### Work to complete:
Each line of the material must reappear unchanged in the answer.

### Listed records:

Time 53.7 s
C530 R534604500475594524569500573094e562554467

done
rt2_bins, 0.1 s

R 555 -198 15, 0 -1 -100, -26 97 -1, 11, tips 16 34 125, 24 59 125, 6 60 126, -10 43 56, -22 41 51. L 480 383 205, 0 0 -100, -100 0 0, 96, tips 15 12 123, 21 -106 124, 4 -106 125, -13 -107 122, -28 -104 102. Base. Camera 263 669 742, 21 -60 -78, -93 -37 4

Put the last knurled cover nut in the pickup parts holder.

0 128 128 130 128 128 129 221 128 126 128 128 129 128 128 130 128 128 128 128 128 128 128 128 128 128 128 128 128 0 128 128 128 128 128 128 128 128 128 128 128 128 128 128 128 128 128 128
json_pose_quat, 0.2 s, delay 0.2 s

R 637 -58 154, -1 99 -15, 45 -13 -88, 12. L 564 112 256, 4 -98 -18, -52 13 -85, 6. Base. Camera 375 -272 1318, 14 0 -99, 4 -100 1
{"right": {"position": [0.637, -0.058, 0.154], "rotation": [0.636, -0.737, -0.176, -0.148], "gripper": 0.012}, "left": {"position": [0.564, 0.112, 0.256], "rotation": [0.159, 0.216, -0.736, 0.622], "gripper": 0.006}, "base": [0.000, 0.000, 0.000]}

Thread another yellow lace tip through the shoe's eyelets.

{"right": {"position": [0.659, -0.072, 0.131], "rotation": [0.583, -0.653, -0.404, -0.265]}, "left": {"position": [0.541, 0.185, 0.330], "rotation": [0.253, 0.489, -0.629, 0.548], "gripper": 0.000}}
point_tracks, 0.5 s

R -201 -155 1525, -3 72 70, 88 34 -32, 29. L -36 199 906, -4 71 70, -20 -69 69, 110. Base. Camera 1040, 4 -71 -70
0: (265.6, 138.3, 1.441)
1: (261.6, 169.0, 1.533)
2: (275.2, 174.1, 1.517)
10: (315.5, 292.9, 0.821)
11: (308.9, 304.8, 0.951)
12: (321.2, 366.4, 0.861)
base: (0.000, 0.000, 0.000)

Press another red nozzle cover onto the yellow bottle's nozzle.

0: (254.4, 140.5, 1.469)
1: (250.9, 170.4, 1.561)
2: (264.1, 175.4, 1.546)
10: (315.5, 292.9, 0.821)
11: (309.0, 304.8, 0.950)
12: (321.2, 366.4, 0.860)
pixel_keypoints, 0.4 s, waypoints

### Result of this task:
Time 53.7 s
C530 R534604500475594524569500573094e562554467

done
rt2_bins, 0.1 s

R 555 -198 15, 0 -1 -100, -26 97 -1, 11, tips 16 34 125, 24 59 125, 6 60 126, -10 43 56, -22 41 51. L 480 383 205, 0 0 -100, -100 0 0, 96, tips 15 12 123, 21 -106 124, 4 -106 125, -13 -107 122, -28 -104 102. Base. Camera 263 669 742, 21 -60 -78, -93 -37 4

Put the last knurled cover nut in the pickup parts holder.

0 128 128 130 128 128 129 221 128 126 128 128 129 128 128 130 128 128 128 128 128 128 128 128 128 128 128 128 128 0 128 128 128 128 128 128 128 128 128 128 128 128 128 128 128 128 128 128
json_pose_quat, 0.2 s, delay 0.2 s

R 637 -58 154, -1 99 -15, 45 -13 -88, 12. L 564 112 256, 4 -98 -18, -52 13 -85, 6. Base. Camera 375 -272 1318, 14 0 -99, 4 -100 1
{"right": {"position": [0.637, -0.058, 0.154], "rotation": [0.636, -0.737, -0.176, -0.148], "gripper": 0.012}, "left": {"position": [0.564, 0.112, 0.256], "rotation": [0.159, 0.216, -0.736, 0.622], "gripper": 0.006}, "base": [0.000, 0.000, 0.000]}

Thread another yellow lace tip through the shoe's eyelets.

{"right": {"position": [0.659, -0.072, 0.131], "rotation": [0.583, -0.653, -0.404, -0.265]}, "left": {"position": [0.541, 0.185, 0.330], "rotation": [0.253, 0.489, -0.629, 0.548], "gripper": 0.000}}
point_tracks, 0.5 s

R -201 -155 1525, -3 72 70, 88 34 -32, 29. L -36 199 906, -4 71 70, -20 -69 69, 110. Base. Camera 1040, 4 -71 -70
0: (265.6, 138.3, 1.441)
1: (261.6, 169.0, 1.533)
2: (275.2, 174.1, 1.517)
10: (315.5, 292.9, 0.821)
11: (308.9, 304.8, 0.951)
12: (321.2, 366.4, 0.861)
base: (0.000, 0.000, 0.000)

Press another red nozzle cover onto the yellow bottle's nozzle.

0: (254.4, 140.5, 1.469)
1: (250.9, 170.4, 1.561)
2: (264.1, 175.4, 1.546)
10: (315.5, 292.9, 0.821)
11: (309.0, 304.8, 0.950)
12: (321.2, 366.4, 0.860)
pixel_keypoints, 0.4 s, waypoints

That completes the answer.